The sectors with the highest incidence of underpaid and part-time workers have been the most affected by the virus’s march on the labor market.
According to the report, the food and lodging services sector suffered the worst damage.
In the first quarter of 2020, an estimated 173,900 people worked in the sector. But at the end of April, “127,000 people in the sector were claiming Pay for Unemployment due to Pandemic. This is 73% of those who work in the sector in the first quarter ”.
Recovery routes
In the context of Brexit, ESRI’s comment outlines a number of paths that recovery could take.
In a baseline scenario, the expert group assumes that the current level of public health restrictions is maintained and that a post-Brexit free trade agreement is reached between the UK and the European Union by December 31st.

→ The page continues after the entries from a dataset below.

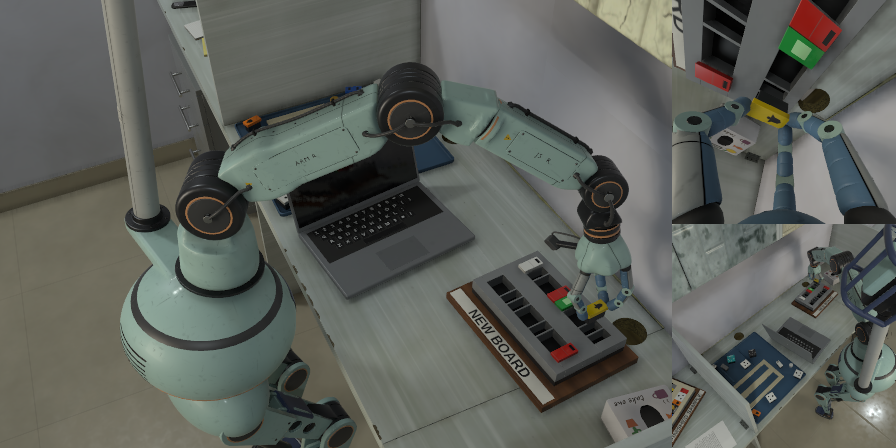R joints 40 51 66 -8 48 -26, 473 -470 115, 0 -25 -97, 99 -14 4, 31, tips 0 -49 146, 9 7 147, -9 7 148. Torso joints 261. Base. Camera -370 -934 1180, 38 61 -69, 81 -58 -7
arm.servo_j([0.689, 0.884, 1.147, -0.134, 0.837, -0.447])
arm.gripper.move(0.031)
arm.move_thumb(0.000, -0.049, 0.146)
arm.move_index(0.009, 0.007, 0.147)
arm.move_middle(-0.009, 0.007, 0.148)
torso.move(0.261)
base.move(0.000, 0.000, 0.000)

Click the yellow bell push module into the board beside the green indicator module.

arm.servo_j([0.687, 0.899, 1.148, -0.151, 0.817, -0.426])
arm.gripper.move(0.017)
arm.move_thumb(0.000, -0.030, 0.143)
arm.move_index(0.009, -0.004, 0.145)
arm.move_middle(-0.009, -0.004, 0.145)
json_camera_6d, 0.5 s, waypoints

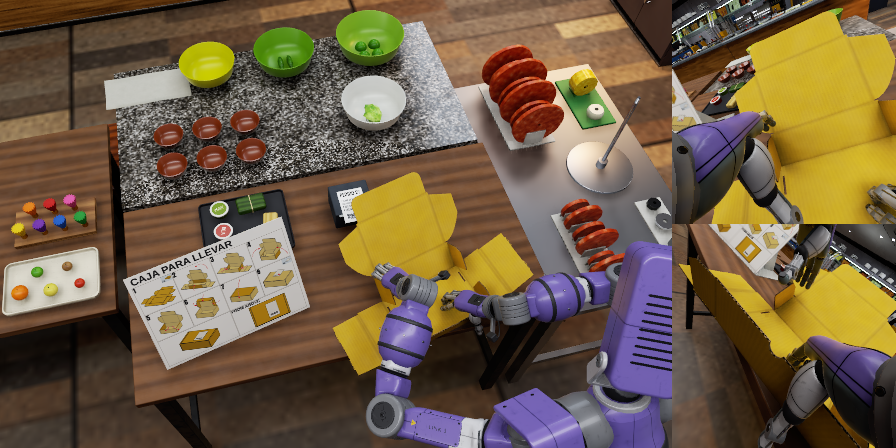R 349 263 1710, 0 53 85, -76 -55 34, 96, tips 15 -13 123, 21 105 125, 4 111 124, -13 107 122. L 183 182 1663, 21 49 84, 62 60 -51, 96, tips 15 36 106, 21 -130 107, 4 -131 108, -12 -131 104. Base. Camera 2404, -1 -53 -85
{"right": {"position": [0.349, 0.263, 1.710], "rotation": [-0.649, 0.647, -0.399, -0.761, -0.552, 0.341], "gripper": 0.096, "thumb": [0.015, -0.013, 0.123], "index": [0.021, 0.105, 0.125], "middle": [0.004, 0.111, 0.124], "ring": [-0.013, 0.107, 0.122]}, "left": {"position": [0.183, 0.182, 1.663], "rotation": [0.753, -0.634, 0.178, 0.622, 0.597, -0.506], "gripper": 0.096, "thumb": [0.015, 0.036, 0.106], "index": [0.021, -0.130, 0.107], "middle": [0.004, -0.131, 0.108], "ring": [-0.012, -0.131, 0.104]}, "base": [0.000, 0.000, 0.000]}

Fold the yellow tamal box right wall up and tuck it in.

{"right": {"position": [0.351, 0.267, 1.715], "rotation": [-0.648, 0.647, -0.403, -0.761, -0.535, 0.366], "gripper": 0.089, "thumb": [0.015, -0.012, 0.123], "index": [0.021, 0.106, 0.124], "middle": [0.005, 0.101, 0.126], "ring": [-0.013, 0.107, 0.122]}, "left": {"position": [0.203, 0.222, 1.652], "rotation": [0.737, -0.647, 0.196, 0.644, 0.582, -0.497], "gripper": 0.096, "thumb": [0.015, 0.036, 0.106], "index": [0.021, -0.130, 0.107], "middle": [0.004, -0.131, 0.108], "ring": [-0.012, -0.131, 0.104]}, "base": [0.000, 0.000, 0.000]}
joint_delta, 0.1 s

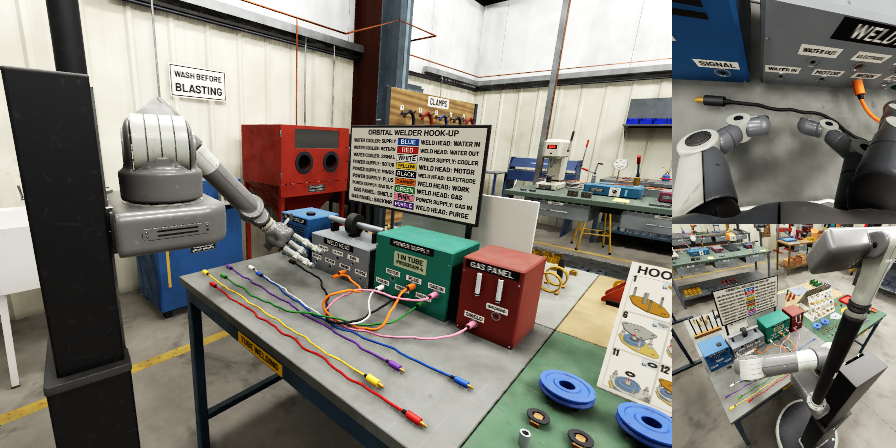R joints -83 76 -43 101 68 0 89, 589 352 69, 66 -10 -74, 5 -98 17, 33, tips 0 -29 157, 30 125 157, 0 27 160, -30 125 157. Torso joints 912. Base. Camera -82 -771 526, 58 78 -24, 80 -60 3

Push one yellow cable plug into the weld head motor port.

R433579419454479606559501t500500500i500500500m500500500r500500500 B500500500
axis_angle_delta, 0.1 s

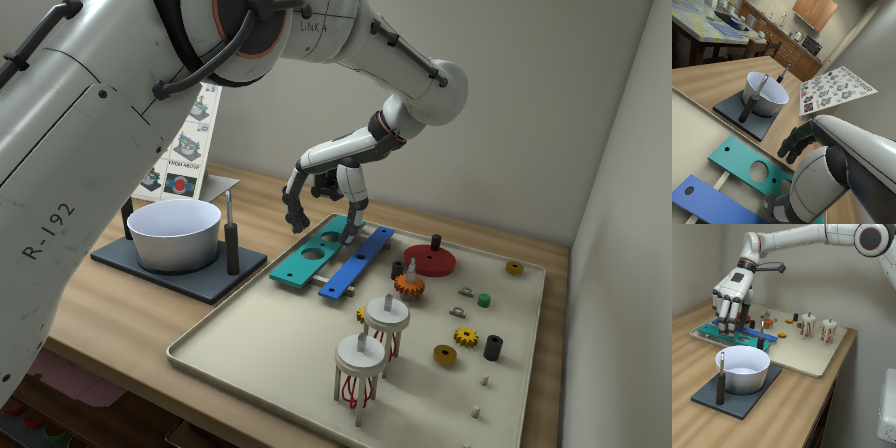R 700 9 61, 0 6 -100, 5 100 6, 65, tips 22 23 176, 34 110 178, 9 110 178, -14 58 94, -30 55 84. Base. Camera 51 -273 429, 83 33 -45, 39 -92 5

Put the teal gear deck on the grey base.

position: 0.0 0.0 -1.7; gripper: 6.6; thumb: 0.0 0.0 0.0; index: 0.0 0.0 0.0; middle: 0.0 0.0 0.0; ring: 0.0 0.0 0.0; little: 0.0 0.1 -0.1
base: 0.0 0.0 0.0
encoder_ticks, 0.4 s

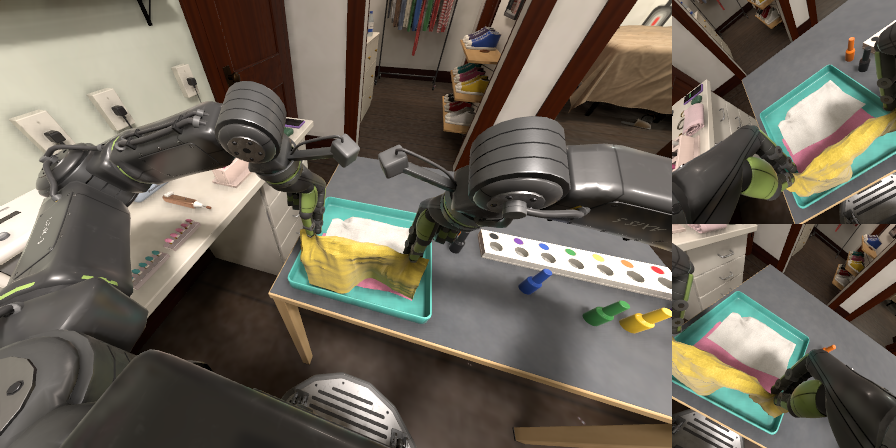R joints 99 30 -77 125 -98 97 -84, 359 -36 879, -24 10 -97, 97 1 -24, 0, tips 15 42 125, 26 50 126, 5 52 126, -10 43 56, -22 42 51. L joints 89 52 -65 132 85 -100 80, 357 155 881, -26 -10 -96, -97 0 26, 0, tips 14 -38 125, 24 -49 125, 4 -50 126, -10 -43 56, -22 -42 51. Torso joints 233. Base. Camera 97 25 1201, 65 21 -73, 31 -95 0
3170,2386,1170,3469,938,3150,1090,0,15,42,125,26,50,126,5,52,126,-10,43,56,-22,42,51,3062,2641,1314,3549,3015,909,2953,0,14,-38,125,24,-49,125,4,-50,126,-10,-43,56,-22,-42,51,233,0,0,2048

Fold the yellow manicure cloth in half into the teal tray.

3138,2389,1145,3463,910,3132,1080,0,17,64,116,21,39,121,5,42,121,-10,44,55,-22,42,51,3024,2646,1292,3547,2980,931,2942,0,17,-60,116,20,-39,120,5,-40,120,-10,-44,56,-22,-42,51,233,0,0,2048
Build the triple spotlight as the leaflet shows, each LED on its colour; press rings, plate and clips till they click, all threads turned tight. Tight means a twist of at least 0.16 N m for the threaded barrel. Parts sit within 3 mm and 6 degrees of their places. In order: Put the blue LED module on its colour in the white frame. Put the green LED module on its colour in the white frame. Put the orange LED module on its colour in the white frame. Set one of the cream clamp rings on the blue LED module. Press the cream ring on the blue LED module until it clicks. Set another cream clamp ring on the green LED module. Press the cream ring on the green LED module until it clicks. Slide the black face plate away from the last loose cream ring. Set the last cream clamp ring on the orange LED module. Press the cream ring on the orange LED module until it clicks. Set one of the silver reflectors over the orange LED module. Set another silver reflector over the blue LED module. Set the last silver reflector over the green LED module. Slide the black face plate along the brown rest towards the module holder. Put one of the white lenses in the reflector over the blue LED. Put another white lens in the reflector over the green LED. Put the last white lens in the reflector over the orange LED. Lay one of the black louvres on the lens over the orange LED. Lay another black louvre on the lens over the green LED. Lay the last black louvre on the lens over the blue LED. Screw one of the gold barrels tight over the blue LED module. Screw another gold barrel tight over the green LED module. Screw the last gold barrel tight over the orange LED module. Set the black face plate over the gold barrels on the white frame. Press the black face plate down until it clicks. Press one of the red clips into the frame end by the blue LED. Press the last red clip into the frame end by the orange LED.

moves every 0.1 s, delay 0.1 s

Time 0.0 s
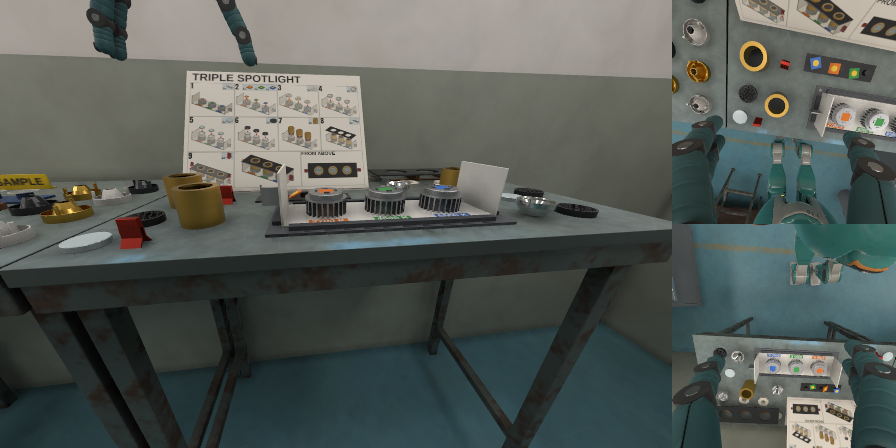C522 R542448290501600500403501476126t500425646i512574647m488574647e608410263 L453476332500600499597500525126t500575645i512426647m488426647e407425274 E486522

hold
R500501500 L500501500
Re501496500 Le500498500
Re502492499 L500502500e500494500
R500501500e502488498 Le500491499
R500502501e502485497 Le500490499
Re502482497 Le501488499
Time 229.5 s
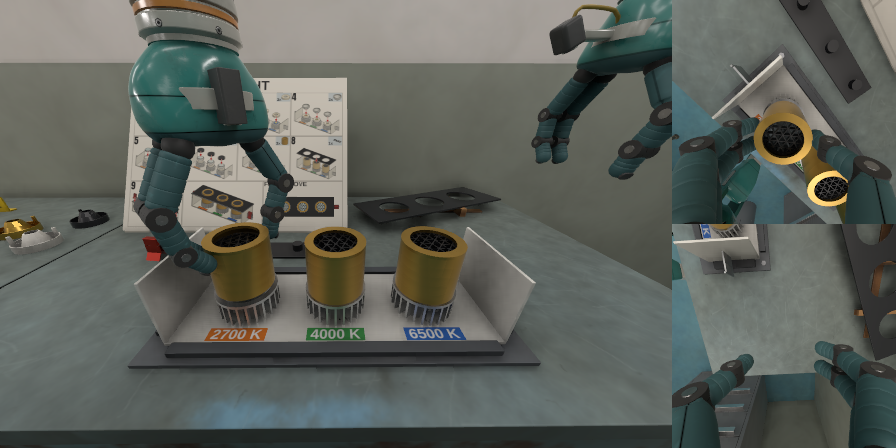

In this scenario, ESRI researchers expect to see a strong recovery in 2021 with a 6.3% improvement in GDP thanks to “robust” growth in spending and investment.
“However, both exports and imports will grow on a more modest scale than in recent years, as the world economy will still experience low growth rates in the coming year,” the report said.
In the event of a “disorderly no-deal Brexit” on January 1, 2021, researchers believe there is “likely to be a significant short-term impact on the Irish economy.”
This could result, according to the analysis, in Irish GDP growth of just 3.3% next year.